The healer glanced nervously at Hothyn. The Kyrinin stood silently in the corner, as he had done throughout her examination of Aeglyss. His inhuman eyes never left the na’kyrim, never acknowledged the existence of anything save that gaunt form prostrate on the bed.

“Get out,” Wain said irritably to the younger woman. She bowed her head and left.

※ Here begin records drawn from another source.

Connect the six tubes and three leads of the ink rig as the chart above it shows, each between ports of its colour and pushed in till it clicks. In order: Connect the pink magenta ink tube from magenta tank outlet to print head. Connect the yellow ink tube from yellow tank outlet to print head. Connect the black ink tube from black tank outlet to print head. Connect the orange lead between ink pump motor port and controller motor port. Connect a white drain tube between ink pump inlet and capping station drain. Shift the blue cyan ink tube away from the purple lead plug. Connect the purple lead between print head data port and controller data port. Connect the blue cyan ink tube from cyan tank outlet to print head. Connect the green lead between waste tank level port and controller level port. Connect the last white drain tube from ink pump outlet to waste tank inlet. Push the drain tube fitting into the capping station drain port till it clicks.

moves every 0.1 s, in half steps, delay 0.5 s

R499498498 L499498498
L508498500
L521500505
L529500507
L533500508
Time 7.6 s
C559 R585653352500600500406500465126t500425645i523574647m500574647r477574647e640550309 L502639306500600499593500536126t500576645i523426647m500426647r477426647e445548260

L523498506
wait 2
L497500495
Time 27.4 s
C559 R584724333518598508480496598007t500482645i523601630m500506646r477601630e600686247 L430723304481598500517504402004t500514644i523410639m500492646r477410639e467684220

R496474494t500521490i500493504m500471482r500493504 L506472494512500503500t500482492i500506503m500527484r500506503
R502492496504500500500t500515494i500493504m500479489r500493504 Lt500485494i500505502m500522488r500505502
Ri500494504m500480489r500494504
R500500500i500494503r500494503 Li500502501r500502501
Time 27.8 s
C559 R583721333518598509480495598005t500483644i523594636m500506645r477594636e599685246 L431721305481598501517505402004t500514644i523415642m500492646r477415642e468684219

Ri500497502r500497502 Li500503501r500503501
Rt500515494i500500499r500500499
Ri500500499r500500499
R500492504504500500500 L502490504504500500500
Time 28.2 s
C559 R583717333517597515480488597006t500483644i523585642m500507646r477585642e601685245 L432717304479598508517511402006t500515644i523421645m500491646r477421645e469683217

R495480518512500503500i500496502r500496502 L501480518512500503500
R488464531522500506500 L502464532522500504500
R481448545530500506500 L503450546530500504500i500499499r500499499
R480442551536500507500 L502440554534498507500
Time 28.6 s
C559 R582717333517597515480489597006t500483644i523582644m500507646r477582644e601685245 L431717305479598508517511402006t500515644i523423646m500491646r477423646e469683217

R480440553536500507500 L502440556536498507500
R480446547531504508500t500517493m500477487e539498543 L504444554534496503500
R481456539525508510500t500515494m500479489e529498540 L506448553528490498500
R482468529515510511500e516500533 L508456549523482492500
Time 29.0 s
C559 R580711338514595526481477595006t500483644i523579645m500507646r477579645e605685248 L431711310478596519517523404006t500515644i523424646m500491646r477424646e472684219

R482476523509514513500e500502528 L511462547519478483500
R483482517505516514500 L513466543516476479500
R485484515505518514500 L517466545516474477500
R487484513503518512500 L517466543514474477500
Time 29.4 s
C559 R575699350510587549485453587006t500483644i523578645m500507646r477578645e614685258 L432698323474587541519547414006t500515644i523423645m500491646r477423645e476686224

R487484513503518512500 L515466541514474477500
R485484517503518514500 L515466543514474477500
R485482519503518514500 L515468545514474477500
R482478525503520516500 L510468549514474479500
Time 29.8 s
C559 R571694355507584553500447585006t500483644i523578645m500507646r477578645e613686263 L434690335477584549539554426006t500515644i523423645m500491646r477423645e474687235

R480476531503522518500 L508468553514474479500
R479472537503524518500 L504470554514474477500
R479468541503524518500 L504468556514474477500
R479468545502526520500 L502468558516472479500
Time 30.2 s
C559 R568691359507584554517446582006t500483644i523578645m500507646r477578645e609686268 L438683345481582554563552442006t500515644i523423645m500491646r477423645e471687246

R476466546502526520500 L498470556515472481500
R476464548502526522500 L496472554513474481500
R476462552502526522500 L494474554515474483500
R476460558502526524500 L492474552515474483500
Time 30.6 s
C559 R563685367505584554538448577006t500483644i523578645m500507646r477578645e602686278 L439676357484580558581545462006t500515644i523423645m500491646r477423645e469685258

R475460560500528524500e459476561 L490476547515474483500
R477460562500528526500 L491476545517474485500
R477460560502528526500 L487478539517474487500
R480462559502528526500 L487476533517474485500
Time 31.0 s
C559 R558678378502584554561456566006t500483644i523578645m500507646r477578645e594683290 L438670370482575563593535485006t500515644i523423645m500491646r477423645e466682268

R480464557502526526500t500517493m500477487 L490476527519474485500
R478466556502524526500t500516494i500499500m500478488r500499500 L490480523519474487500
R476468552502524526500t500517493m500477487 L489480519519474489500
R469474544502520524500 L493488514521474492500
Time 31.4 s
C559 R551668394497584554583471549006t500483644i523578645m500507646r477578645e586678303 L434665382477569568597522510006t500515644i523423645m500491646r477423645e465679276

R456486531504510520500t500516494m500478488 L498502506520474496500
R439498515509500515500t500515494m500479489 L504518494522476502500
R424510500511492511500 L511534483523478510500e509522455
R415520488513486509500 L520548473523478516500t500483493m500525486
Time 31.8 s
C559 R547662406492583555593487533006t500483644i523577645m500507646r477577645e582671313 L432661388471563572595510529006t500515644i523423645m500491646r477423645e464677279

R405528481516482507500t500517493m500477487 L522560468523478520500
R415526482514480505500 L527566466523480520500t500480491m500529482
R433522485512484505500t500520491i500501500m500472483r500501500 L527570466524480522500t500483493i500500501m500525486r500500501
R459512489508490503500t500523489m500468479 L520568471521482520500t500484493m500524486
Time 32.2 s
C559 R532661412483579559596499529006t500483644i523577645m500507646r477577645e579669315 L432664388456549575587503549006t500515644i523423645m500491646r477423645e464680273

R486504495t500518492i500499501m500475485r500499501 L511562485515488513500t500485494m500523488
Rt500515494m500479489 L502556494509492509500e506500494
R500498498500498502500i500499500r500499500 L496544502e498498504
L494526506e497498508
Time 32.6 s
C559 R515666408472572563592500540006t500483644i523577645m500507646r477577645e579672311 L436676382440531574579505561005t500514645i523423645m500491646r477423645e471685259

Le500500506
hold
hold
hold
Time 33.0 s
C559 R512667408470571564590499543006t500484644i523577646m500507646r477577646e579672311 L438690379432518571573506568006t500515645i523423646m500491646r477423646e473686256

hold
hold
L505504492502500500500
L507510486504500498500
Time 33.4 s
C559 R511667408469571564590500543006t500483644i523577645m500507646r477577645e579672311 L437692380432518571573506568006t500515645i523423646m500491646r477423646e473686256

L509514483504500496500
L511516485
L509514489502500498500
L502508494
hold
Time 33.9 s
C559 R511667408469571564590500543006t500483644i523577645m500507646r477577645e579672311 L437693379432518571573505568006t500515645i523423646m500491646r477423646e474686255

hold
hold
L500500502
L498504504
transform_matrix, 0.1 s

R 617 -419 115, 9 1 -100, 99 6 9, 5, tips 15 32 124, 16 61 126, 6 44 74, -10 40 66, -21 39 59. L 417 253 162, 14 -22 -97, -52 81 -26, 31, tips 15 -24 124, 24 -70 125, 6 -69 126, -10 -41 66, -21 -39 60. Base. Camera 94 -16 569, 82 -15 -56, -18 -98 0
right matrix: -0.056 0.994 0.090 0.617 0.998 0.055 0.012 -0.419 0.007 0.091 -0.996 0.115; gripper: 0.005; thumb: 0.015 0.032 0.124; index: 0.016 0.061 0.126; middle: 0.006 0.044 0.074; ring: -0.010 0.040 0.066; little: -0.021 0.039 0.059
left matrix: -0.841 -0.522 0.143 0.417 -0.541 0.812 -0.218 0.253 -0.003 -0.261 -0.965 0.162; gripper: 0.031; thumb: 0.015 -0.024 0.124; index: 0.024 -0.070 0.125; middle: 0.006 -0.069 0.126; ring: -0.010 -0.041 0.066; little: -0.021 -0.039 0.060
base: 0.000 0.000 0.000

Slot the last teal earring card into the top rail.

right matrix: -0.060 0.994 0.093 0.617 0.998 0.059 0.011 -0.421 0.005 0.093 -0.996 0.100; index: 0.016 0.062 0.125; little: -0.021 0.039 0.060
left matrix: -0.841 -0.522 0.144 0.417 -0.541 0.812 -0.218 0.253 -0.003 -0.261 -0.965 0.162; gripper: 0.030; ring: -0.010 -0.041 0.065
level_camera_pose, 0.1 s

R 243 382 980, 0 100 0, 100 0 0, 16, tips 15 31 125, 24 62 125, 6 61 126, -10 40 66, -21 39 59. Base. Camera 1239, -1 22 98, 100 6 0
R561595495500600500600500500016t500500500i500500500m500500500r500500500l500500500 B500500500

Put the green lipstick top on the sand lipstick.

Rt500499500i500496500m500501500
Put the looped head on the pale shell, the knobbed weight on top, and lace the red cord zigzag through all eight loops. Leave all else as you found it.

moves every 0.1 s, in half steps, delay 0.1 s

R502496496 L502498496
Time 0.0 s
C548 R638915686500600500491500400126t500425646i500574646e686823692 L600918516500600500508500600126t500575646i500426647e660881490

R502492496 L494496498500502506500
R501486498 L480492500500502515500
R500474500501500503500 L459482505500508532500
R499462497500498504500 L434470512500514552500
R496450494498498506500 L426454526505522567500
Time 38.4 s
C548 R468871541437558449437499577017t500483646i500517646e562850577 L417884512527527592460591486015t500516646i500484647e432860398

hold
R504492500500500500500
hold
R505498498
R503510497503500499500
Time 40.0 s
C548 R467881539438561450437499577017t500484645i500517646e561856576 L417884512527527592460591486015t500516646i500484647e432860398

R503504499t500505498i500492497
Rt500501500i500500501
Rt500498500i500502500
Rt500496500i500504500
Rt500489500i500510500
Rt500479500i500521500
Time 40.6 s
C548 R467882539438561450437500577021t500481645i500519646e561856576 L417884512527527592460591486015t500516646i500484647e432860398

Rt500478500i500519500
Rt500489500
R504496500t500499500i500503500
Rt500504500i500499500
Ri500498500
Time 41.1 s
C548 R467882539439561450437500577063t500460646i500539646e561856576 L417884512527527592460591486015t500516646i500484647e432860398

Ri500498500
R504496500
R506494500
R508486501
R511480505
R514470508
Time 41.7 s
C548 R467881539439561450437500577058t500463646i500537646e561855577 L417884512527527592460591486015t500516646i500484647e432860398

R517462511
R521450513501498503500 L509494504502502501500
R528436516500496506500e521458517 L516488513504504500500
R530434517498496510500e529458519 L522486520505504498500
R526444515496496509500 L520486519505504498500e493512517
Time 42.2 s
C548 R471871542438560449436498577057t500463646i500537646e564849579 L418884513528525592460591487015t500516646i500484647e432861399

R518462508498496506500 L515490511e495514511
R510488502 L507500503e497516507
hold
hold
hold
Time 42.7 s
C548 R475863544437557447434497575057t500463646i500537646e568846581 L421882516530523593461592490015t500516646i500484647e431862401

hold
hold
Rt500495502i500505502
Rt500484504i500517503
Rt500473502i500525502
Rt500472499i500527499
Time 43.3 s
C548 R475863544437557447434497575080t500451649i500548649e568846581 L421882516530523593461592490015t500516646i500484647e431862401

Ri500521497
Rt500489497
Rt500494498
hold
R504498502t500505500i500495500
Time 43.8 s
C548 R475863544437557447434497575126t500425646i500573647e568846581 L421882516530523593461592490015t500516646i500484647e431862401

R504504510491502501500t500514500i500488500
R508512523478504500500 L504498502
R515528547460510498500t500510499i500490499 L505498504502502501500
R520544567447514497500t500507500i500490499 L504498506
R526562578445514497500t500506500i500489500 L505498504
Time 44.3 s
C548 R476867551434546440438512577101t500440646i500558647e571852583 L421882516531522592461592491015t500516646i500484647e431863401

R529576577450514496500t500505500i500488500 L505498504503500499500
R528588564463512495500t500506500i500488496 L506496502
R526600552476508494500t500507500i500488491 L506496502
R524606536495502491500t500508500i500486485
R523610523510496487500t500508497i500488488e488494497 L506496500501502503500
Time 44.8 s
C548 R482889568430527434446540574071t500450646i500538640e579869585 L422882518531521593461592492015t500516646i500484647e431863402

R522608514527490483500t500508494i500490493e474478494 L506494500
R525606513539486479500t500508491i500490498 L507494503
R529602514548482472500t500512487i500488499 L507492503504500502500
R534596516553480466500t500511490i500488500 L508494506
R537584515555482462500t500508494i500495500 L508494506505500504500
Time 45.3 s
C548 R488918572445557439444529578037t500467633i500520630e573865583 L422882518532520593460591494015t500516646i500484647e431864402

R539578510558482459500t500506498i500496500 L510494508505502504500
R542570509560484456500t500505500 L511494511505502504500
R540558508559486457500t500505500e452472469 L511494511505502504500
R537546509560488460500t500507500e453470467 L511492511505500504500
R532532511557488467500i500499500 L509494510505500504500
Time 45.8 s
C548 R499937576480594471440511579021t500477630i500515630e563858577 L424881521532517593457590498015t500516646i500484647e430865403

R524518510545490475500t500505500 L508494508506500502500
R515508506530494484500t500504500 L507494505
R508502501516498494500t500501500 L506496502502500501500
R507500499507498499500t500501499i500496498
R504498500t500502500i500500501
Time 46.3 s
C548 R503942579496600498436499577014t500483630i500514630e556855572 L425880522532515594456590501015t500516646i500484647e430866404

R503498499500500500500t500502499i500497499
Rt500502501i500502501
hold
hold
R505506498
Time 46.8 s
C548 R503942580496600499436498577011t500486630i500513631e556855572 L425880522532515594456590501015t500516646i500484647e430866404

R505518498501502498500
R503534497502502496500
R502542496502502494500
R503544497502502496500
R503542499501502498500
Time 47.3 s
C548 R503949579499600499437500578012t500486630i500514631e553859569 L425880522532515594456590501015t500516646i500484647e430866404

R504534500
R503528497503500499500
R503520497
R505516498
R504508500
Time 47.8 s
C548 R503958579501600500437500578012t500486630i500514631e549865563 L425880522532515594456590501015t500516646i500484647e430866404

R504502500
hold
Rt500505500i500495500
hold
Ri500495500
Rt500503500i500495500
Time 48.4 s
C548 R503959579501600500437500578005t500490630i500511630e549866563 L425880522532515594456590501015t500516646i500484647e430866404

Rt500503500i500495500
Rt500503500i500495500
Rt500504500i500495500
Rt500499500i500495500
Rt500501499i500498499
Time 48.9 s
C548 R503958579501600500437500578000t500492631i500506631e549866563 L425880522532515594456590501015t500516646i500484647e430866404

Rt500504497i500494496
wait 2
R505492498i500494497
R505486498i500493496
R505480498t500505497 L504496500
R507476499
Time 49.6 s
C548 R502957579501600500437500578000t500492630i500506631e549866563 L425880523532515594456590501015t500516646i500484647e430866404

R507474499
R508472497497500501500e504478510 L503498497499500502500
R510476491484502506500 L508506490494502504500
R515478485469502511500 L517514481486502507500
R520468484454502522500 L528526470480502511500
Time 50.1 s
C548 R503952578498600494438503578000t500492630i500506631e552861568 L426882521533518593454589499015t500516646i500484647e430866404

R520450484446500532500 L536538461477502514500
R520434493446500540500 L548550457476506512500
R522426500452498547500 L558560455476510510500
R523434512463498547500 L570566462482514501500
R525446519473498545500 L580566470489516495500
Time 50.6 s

Aeglyss was murmuring again. Wain leaned over, straining to catch some of the words, but it was not even a human tongue he spoke in. Some woodwight cant, perhaps. His breath stank, an exhalation of decay, as if his flesh was rotting somewhere on the inside. Wain grimaced, and saw then that his eyes, so close to her own, were open: chips of grey stone, now shot with a net of red lines, like a myriad of tiny fissures exposing the meat that lay beneath their surface. She jerked her head away, repelled by such proximity.

“What’s wrong with you?” she asked.

Aeglyss smiled feebly. “Nothing. I thrive.”

Wain snorted.

“You shouldn’t mock,” Aeglyss rasped. “It reveals the depths of your ignorance. I grow stronger.”

He laughed, but it was too much for him. The sound contorted itself into a wheezing cough that rocked his shoulders. Spittle flecked his chin. Wain turned away in disgust. Hothyn, she saw, remained fixated upon Aeglyss. The Kyrinin stood quite still, wide-eyed.

“I still live,” Aeglyss snapped. “They came for me, in their fear. They meant to quiet me, and silence me, and break me. Ha! They did not know! I still live, and they fled away, through the…”

His words collapsed into another fit of coughing. Wain looked back to him.

“You’re ranting,” she muttered. “Are you mad, then?”

“No. Not mad.” He sounded angry. “This isn’t madness, you stupid.. Not madness. I don’t know what it is. I don’t know.” And as quickly as that, the anger was gone and what she saw in his face, and heard in his voice, was fear, confusion. Almost childlike; a sickening feebleness.

“I don’t understand,” he murmured. “What do the Anain care for me? What offence have I given to them? I’ve done nothing… yet they come and tear at my mind, try to snuff me out. They think they are the masters of everything. Or perhaps they don’t think at all. Perhaps.. ah, what does it matter? I am beyond them. Even them.”